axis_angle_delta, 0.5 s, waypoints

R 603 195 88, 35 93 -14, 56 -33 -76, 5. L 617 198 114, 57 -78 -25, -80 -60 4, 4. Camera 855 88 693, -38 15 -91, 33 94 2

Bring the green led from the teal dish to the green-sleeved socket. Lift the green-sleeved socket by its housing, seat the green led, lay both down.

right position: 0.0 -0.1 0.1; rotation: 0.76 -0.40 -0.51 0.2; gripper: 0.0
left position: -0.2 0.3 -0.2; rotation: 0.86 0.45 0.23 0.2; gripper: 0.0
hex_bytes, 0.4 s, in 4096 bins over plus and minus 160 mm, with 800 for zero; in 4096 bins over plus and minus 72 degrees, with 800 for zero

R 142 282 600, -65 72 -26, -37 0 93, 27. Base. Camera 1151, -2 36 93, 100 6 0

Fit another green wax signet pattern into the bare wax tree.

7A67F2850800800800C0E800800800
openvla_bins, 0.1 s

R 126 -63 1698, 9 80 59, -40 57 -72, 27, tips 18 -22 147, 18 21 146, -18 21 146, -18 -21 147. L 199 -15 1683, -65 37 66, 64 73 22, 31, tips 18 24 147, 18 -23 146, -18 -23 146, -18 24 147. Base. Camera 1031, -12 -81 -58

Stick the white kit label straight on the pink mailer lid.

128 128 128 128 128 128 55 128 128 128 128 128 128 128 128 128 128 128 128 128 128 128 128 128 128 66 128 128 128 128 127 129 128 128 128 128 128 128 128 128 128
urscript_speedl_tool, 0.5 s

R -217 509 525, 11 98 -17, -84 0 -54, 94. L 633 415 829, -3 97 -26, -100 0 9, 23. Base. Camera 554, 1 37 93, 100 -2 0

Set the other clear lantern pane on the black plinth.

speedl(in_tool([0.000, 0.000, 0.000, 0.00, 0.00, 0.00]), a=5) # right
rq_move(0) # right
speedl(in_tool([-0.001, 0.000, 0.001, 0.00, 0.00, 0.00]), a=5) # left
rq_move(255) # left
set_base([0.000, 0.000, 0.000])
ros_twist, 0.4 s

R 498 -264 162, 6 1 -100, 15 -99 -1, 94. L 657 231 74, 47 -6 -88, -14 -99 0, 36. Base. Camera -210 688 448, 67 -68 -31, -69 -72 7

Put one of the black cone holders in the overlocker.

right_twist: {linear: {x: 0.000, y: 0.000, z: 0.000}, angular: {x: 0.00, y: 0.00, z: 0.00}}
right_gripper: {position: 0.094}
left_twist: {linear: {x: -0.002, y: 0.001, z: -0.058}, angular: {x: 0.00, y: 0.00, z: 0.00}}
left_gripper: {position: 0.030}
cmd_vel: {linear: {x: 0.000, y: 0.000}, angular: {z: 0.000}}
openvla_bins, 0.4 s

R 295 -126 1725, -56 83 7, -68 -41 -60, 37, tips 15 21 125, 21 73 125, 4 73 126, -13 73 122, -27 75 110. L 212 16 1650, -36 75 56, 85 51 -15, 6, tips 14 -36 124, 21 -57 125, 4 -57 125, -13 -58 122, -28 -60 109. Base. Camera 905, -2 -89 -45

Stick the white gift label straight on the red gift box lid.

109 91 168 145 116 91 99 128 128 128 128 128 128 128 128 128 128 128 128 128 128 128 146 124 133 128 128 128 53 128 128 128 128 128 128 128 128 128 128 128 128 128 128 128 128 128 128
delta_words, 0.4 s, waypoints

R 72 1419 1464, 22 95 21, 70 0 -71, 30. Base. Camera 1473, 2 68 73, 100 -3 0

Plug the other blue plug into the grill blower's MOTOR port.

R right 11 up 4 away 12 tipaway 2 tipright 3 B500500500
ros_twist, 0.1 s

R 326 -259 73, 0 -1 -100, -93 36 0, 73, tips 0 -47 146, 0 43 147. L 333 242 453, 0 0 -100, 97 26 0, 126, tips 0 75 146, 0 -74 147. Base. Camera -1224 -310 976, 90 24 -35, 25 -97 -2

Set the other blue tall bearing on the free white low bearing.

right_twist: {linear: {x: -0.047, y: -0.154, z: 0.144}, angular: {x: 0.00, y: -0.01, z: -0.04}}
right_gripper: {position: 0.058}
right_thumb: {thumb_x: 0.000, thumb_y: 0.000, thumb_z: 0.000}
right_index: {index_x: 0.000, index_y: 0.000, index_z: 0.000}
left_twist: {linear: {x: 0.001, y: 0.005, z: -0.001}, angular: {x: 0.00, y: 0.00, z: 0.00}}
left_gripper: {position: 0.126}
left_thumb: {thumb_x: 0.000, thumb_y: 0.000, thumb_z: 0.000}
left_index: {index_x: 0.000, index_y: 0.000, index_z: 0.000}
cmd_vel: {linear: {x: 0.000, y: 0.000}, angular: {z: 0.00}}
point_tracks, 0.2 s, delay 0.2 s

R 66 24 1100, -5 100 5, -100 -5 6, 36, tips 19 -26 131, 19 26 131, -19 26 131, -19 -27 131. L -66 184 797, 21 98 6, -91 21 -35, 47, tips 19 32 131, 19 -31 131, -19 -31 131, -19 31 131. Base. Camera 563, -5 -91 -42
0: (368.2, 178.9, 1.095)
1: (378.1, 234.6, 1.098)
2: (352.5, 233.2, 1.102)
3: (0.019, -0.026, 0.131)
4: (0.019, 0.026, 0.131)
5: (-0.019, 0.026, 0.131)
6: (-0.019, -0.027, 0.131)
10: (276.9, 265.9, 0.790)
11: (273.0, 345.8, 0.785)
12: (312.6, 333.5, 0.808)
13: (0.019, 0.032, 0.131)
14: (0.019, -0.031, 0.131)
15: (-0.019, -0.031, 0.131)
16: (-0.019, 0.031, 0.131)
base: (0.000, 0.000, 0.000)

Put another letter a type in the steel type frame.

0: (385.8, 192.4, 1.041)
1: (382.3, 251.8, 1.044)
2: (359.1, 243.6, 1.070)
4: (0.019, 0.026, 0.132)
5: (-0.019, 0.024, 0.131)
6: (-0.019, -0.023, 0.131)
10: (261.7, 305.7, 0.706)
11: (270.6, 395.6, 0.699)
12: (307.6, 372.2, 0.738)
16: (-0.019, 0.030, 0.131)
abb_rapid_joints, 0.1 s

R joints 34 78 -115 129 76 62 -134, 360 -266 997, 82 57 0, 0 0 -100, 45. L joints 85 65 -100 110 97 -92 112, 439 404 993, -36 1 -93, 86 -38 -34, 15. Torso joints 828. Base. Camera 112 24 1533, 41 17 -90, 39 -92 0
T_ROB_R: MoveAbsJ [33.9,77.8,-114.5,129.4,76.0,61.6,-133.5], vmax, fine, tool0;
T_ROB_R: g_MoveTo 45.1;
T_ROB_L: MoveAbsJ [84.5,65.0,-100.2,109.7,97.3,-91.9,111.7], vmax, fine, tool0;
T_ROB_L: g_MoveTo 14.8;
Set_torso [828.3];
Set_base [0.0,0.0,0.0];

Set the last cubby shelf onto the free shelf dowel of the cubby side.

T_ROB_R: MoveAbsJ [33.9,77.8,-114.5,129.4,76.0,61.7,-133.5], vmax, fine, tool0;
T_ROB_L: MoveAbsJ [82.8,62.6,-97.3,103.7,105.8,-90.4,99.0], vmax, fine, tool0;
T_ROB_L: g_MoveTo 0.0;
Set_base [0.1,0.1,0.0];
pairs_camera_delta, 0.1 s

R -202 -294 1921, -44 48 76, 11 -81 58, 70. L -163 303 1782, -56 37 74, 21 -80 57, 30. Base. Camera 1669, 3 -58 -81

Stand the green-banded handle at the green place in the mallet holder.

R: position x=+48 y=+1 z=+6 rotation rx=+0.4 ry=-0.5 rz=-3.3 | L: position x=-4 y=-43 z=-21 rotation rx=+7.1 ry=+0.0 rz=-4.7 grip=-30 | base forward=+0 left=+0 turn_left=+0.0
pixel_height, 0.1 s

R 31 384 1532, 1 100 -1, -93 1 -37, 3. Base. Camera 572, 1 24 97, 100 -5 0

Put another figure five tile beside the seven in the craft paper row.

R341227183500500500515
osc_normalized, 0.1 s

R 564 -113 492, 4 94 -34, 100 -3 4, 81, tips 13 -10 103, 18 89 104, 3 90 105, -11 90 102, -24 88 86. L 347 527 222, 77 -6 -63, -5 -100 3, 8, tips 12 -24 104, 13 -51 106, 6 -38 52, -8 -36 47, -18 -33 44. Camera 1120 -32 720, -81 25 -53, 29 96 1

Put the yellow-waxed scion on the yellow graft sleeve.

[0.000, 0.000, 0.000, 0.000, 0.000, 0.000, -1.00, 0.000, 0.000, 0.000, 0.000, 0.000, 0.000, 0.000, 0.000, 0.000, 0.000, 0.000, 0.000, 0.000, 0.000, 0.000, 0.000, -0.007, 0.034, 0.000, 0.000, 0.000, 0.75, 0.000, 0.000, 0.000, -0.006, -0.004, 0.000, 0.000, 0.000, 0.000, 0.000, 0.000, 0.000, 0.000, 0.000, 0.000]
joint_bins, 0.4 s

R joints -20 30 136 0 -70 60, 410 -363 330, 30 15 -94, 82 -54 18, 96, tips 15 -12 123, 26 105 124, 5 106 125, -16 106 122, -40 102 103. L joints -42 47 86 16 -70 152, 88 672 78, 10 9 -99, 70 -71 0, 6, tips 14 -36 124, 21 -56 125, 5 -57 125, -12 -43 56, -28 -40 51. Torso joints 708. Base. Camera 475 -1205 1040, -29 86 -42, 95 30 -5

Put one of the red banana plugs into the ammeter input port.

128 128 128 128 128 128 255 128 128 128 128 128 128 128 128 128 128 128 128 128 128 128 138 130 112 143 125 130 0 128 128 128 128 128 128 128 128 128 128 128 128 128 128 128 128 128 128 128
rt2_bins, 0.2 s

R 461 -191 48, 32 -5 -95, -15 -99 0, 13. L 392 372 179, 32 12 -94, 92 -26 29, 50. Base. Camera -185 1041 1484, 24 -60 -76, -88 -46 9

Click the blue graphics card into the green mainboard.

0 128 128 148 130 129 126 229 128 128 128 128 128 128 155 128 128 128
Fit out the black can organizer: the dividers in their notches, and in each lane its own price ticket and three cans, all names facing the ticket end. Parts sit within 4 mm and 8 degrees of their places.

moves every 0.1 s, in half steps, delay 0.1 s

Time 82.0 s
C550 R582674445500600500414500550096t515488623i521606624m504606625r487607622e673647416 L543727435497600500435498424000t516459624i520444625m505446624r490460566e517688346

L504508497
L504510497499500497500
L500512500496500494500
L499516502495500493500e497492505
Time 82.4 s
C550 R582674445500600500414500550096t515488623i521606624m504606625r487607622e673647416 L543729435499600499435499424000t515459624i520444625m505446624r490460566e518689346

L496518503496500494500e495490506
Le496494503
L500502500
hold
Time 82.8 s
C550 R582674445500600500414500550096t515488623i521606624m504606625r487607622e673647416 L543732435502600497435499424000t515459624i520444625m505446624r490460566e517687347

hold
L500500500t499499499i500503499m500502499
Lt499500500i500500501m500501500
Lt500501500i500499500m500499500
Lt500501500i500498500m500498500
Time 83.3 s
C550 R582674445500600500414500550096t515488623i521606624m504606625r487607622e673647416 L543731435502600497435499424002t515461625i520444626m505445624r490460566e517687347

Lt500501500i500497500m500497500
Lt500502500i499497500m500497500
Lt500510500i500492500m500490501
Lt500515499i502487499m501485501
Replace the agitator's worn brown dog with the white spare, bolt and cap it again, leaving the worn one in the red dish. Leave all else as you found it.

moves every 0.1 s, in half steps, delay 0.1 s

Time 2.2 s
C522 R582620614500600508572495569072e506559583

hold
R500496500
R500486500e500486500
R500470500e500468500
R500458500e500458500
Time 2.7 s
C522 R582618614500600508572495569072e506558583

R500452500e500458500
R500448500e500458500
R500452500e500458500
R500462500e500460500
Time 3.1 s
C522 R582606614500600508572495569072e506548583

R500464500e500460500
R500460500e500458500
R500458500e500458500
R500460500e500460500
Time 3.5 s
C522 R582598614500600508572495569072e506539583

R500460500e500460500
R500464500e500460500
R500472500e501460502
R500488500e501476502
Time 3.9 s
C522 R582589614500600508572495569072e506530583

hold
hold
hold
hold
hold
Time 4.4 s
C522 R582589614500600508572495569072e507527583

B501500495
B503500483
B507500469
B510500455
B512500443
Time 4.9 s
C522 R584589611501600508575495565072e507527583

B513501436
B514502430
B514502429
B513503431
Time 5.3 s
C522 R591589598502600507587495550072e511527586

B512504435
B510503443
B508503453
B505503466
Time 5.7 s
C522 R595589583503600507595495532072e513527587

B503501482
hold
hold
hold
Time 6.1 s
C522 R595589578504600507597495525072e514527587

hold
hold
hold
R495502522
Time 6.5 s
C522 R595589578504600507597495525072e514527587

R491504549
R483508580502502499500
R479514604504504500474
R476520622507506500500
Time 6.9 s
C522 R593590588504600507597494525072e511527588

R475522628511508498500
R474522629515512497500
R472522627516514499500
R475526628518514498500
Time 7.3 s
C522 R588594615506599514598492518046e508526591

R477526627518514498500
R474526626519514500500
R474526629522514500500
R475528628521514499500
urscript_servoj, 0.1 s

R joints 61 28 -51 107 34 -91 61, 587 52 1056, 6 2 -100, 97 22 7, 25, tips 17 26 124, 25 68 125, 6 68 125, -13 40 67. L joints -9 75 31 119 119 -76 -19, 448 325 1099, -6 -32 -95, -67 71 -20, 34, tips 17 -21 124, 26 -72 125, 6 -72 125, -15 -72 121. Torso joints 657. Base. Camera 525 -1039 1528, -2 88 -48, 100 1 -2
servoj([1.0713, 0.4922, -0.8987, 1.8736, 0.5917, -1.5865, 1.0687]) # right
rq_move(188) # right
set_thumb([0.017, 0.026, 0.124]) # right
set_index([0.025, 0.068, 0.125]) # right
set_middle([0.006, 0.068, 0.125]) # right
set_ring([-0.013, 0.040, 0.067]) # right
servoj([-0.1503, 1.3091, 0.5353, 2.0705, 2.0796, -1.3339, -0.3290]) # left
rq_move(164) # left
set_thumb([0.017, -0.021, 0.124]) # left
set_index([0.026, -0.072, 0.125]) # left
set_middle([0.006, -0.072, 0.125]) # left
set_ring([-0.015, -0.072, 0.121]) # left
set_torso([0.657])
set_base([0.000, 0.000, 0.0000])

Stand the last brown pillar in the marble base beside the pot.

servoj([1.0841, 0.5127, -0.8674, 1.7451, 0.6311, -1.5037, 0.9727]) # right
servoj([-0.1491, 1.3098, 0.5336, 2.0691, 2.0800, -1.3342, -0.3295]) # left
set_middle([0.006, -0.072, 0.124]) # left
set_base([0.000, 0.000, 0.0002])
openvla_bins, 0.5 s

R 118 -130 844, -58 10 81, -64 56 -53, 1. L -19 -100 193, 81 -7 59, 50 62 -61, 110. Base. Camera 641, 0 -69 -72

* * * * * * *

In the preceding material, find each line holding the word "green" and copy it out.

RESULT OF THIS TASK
Bring the green led from the teal dish to the green-sleeved socket. Lift the green-sleeved socket by its housing, seat the green led, lay both down.
Fit another green wax signet pattern into the bare wax tree.
Stand the green-banded handle at the green place in the mallet holder.
Click the blue graphics card into the green mainboard.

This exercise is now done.